Quanto è stata accertata è dunque la misura del danno alla persona eziologicamente collegato all’evento lesivo. E proprio a tale aspetto la Corte d’appello avrebbe dovuto attenersi, senza operare operazioni di scomposizione matematica in base alle diverse concause concomitanti o successive che lo hanno ipoteticamente determinato. Concause che, concludono gli Ermellini, non risultano avere avuto una incidenza autonoma e indipendente sul danno complessivamente ricevuto.
Misura dell’invalidità temporanea
Per quanto poi concerne la misura di invalidità temporanea non accolta, risulterebbe dagli atti che la Corte ha rigettato la domanda per mancanza di specifica prova. E che pertanto tale giudizio è insindacabile sotto il profilo di violazione di legge dedotto.
Risarcimento danno patrimoniale
Riepilogando, la Corte d’appello ha suddiviso in tre parti il danno patrimoniale, calcolato in prospettiva delle spese da affrontare per le cure e per il mantenimento della figlia diversamente abile e affetta da gravi patologie. Così facendo, non ha fornito una ragionevole e condivisibile motivazione, riconoscendone anche in tal caso solo la misura di 1/3.

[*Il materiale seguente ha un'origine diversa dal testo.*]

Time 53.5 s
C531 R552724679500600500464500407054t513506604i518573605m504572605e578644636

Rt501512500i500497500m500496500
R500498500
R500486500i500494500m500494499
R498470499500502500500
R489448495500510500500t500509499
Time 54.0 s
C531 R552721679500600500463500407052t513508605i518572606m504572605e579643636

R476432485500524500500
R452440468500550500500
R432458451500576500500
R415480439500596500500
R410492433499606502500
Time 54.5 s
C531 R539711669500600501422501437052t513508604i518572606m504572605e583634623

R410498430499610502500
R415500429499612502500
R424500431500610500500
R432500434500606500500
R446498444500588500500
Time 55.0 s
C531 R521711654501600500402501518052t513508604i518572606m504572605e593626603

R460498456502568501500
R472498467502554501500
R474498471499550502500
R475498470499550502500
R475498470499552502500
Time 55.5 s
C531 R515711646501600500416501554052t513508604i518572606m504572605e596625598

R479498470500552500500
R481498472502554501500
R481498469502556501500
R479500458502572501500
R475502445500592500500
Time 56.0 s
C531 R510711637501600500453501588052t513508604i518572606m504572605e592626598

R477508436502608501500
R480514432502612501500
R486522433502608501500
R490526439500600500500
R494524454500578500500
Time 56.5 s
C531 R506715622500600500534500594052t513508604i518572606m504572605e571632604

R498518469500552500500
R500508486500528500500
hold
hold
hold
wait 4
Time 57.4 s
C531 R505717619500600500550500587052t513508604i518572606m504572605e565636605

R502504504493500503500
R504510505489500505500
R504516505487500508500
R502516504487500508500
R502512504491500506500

Per gli Ermellini, tale scomposizione è priva di ogni logica. Si tratta infatti di un danno patrimoniale riconducile alla nascita non voluta, che vale nella sua entità oggettiva di doversi la madre occupare a vita di un soggetto diversamente abile e di doverne affrontare gli oneri economici prevedibili e conseguenti. Dunque, viene definita “illogica” e “immotivata” la riduzione sino a un terzo.

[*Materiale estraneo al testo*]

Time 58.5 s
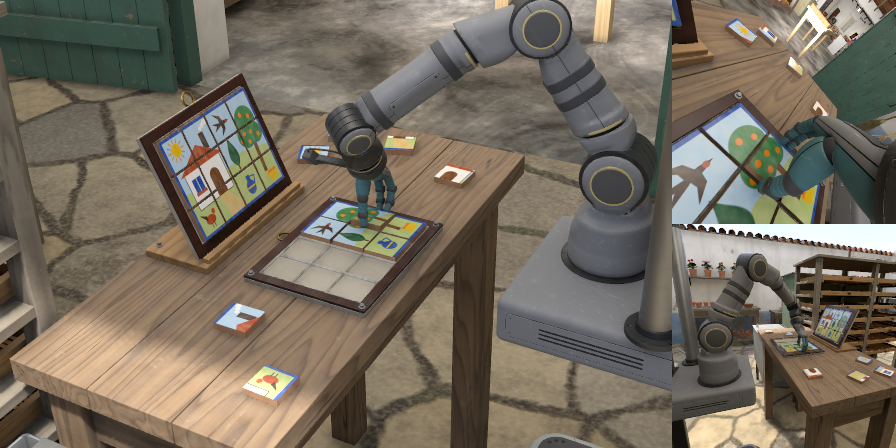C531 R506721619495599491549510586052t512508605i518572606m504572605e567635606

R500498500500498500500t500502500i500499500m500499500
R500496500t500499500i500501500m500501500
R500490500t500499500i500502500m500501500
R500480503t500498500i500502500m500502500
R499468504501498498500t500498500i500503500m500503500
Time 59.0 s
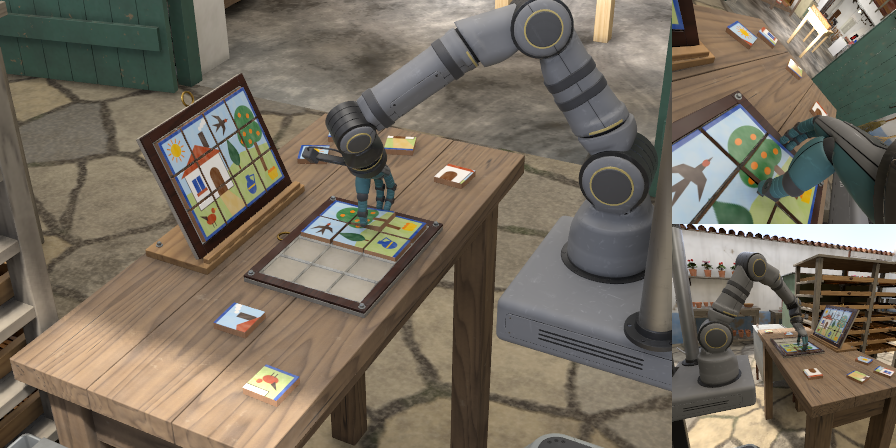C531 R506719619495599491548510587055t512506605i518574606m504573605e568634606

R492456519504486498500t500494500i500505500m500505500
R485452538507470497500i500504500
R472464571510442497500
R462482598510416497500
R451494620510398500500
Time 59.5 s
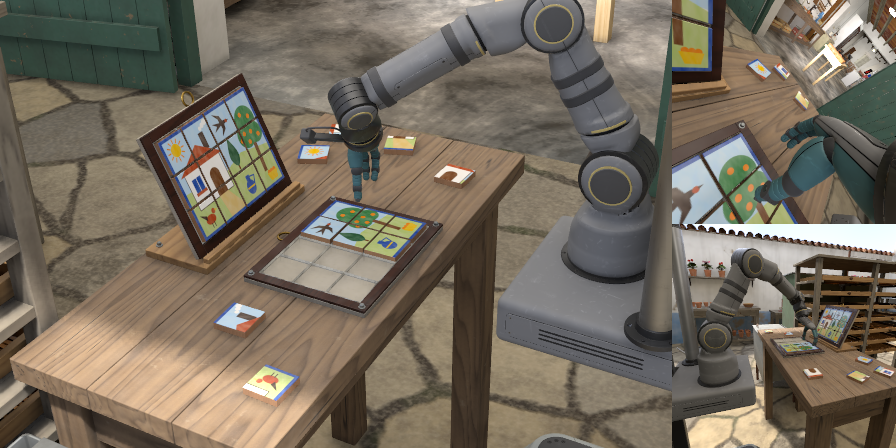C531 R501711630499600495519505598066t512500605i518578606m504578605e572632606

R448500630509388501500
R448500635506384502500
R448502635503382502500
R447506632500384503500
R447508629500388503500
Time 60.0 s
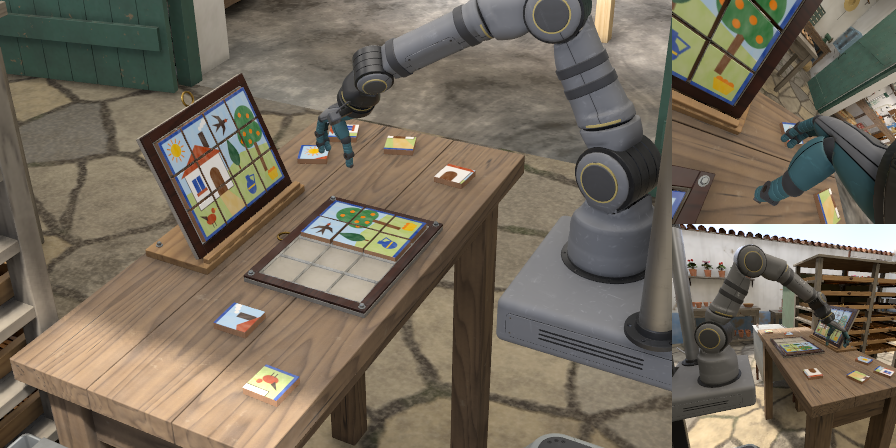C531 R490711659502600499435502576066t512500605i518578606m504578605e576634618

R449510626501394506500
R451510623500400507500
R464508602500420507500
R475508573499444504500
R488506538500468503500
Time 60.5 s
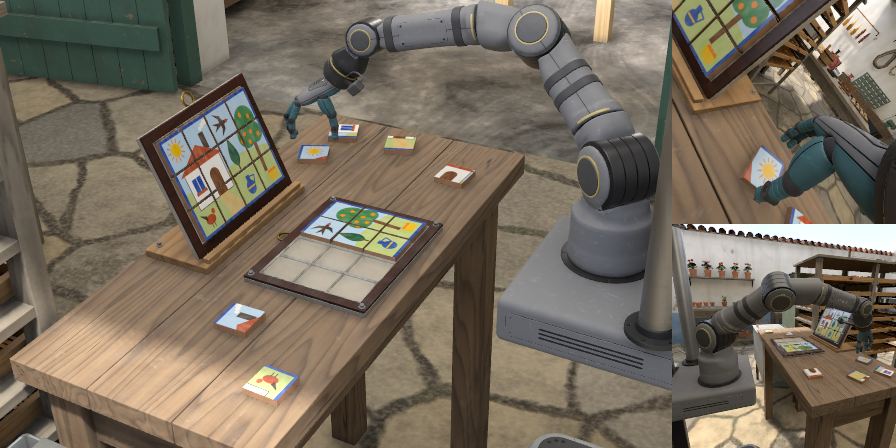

Perdita di capacità lavorativa
Infine, si tenga conto come non si sia correttamente tenuto conto, in sede di merito, della perdita di capacità lavorativa generica accertata con CTU.

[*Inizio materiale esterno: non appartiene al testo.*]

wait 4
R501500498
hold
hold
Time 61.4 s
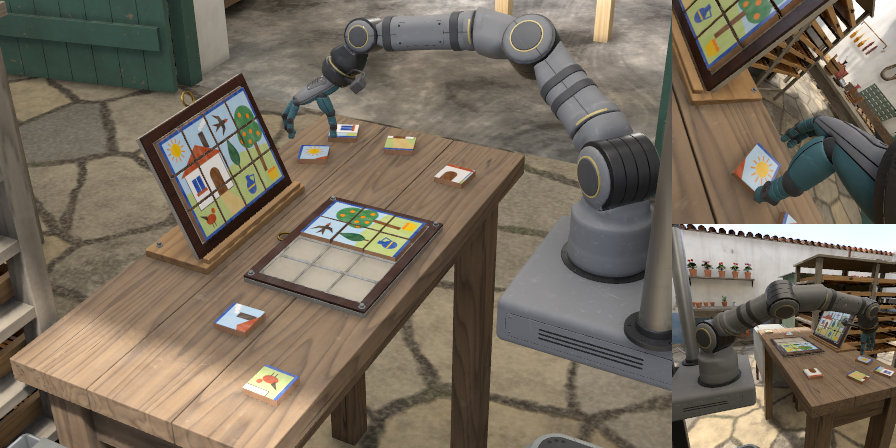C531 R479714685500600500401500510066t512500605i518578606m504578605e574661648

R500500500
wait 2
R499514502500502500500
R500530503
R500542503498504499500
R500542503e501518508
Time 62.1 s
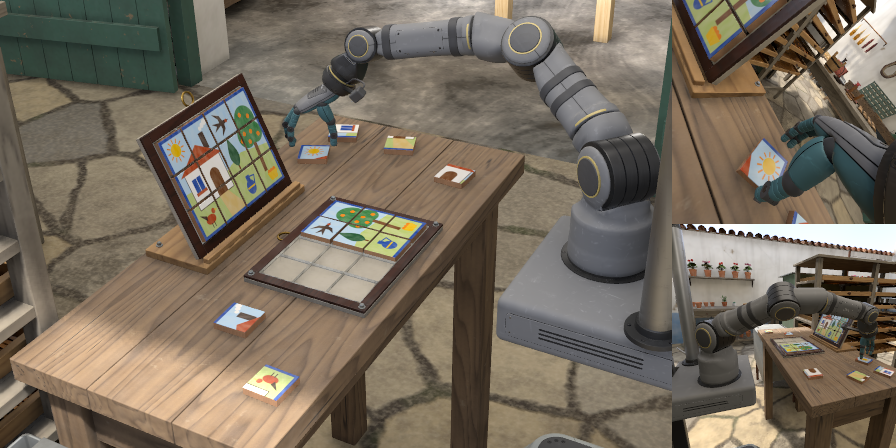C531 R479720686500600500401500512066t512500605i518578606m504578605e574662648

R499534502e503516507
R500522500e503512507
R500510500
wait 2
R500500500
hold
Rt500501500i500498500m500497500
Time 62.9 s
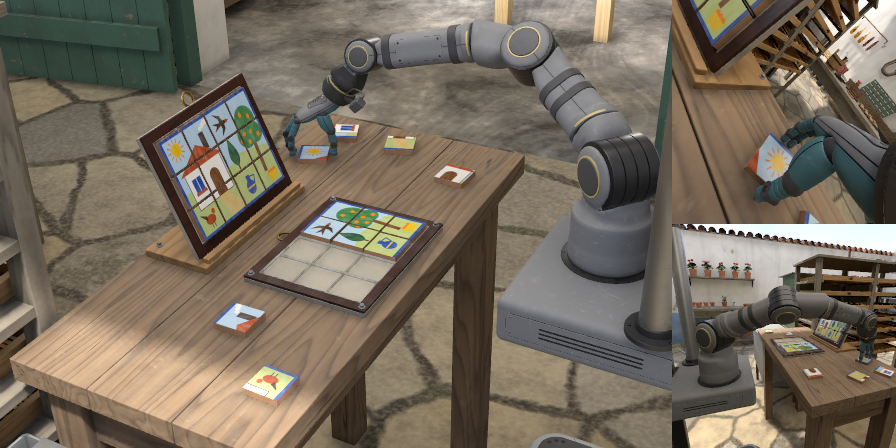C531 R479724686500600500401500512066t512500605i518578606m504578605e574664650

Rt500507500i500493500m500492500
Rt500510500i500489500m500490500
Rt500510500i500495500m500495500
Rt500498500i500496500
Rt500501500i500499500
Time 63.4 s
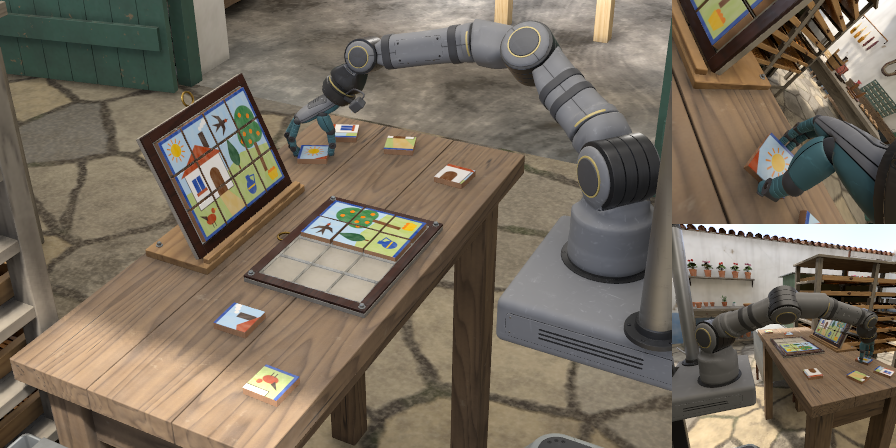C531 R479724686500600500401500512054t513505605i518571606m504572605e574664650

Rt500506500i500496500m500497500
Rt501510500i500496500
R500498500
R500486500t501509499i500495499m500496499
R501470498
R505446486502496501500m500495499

Anche per gli Ermellini l’operato della Corte d’appello è corretto. Per i giudici di legittimità il danno patrimoniale sarebbe risarcibile solo se sia riscontrabile la eliminazione o la riduzione della capacità del danneggiato di produrre reddito.
Di contro, se il danno è da lesione della “cenestesi lavorativa” – ovvero nella maggiore usura, fatica e difficoltà incontrate nello svolgimento dell’attività lavorativa – tale non è incidente sotto il profilo delle opportunità sul reddito della persona offesa. In questo caso, infatti, si risolverebbe in una compromissione biologica dell’essenza dell’individuo. E in questo modo sarebbe liquidabile in via onnicomprensiva come danno alla salute.
Il giudice che abbia adottato per la liquidazione il criterio equitativo del valore differenziato del punto di invalidità, può dunque anche ricorrere ad un appesantimento del valore monetario di ciascun punto. Non è invece consentito il ricorso al parametro del reddito percepito dal soggetto leso.
Dunque, la perdita della capacità lavorativa generica può essere valutato come danno biologico.